I need to query a table with several million rows, and I want to make it the most optimized.
Let's assume that we want to control access to a movie theater with animated screens and save it as follows:
AccessRecord (TicketId, TicketCreationTimestamp, TheaterId, ShowId, MovieId, SeatId, CheckInTimestamp)
To simplify, the "Id" columns of the "bigint" and "Timestamp" data types are "datetime". Tickets are sold at any time, and people get access to the theater at random. And the primary key (also unique) is TicketId.

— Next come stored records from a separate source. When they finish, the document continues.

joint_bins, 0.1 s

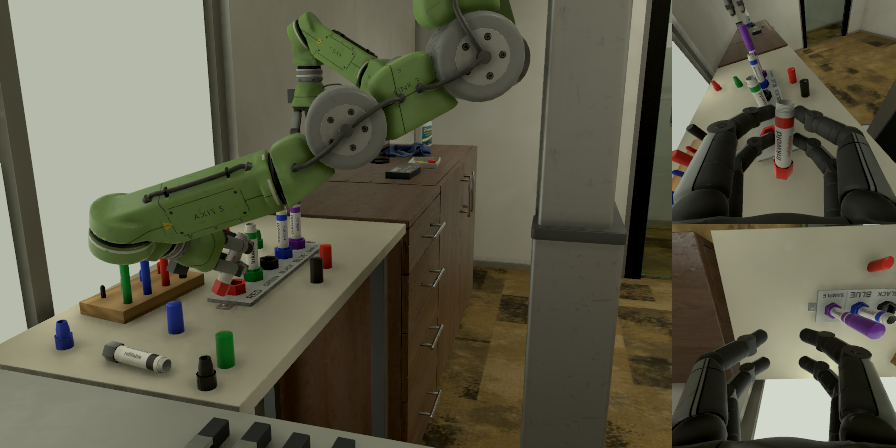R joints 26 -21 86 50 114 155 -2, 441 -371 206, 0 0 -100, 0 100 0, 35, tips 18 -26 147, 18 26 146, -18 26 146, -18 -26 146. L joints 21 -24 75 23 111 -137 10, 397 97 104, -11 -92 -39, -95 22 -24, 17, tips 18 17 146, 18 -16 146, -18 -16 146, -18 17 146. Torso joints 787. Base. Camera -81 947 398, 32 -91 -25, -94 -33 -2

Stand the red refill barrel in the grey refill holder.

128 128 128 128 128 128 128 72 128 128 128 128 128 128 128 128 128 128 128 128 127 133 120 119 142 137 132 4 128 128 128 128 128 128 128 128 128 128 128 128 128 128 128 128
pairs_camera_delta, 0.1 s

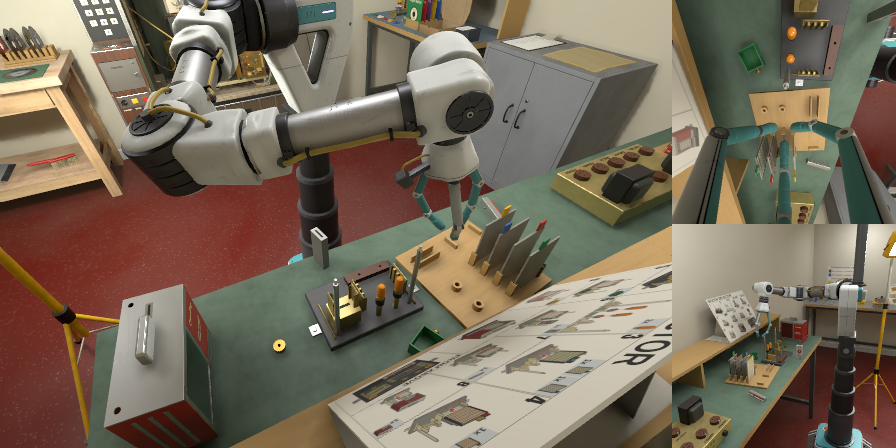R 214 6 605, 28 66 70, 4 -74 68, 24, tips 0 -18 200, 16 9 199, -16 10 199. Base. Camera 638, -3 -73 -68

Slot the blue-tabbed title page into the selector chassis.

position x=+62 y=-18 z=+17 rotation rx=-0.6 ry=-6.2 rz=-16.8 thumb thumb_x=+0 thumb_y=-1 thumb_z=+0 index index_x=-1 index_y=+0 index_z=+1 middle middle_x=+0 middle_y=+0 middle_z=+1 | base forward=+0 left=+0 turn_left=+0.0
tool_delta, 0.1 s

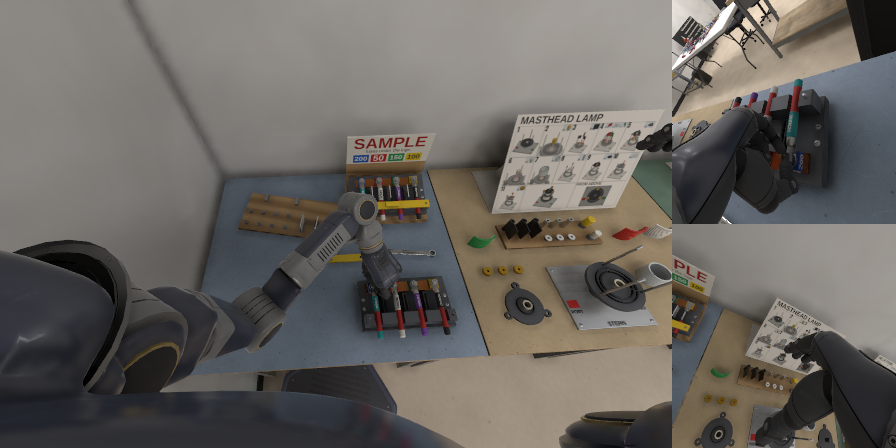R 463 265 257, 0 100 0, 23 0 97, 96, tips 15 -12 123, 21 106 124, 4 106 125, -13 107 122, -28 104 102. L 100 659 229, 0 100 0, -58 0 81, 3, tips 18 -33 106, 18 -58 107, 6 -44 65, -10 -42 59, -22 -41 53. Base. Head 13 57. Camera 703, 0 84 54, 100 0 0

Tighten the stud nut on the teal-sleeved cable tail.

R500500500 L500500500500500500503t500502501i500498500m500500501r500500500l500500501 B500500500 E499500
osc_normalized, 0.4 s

I want to get for each film and theater and show (time) AccessRecord information of the first and last person who turned to the theater to see mov. If two sessions happen simultaneously, I just need 1, either of them.
My solution would be to combine PK and the grouped column in the subquery to get the row:
select AccessRecord.* from AccessRecord inner join( select MAX(CONVERT(nvarchar(25),CheckInTimestamp, 121) + CONVERT(varchar(25), TicketId)) as MaxKey, MIN(CONVERT(nvarchar(25),CheckInTimestamp, 121) + CONVERT(varchar(25), TicketId)) as MinKey from AccessRecord group by MovieId, TheaterId, ShowId ) as MaxAccess on CONVERT(nvarchar(25),CheckInTimestamp, 121) + CONVERT(varchar(25), TicketId) = MaxKey or CONVERT(nvarchar(25),CheckInTimestamp, 121) + CONVERT(varchar(25), TicketId) = MinKey
Transformation 121 refers to the canonical expression resatate data, for example: aaaa-mm-dd hh: mi: ss.mmm (24h), therefore ordered as a string data type, it will give the same result as it is ordered as date and time.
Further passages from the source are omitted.